Droga dall’Olanda e sodalizi malavitosi, sei arresti anche in Molise

6 Giugno 2019 Off Di Redazione

Blitz antimafia eseguito dalla Polizia di Stato nella notte anche in Molise. In un’ampia operazione, denominata Ares, che ha coinvolto diverse città italiane, in regione, tra Termoli, Campomarino e Larino, sono scattate 6 misure cautelari, in due sono finiti in carcere, in 4 ai domiciliari, mentre un’altra persona è ricercata. Tutti legati alle famiglie malavitose di San Severo, La Piccirella e Nardino, detentrici, in Basso Molise e non solo, del controllo sullo spaccio di stupefacenti.
Ma ampio il ventaglio dei reati contestati, a vario titolo, alle 54 persone complessivamente coinvolte pure a Napoli, Salerno, Foggia, Bari, Milano, Rimini, Pescara, Chieti, Teramo, Ascoli Piceno e Fermo. Si va dall’associazione mafiosa, estorsione e tentata estorsione, al traffico di droga; dal tentato omicidio alle lesioni personali e al danneggiamento.
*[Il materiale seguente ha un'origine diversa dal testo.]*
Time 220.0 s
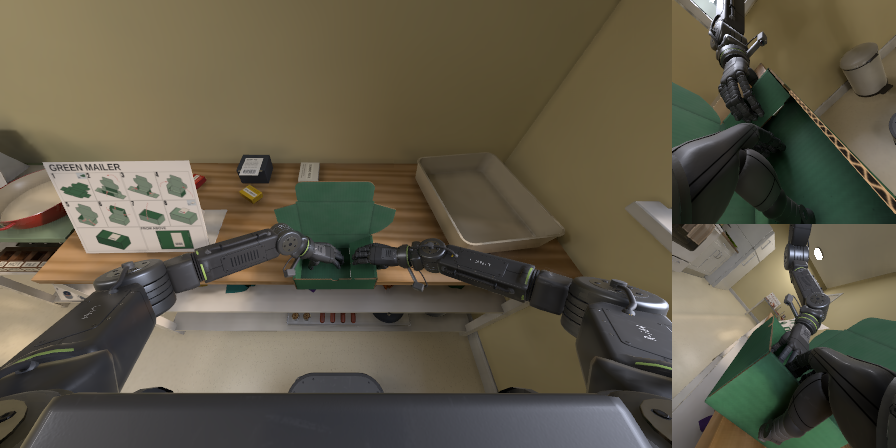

Le indagini hanno documentato il sistematico ricorso alla violenza per l’affermazione territoriale ed il conseguimento della leadership, nell’ambito di una cruenta contrapposizione fondata anche sull’eliminazione fisica dei rivali. Accertati diversi episodi a chiaro sfondo intimidatorio, come il tentativo di estorsione ad un commerciante, a cui abitazione, autovettura e negozio, sono stati danneggiati in più momenti con colpi d’arma da fuoco. A dare inoltre una spinta all’inchiesta l’uccisione del pregiudicato Michele Russi, nel novembre del 2018 a San Severo. L’uomo fu freddato a colpi di pistola in un salone da barba, dopo un breve inseguimento. Altre due persone rimasero ferite nell’agguato a cui seguì un duplice tentato omicidio mai denunciato.
Successivi approfondimenti hanno poi portato alla luce il fiorente traffico di stupefacenti gestito dai sodalizi locali, nonché i relativi canali di approvvigionamento estero, tra cui l’Olanda.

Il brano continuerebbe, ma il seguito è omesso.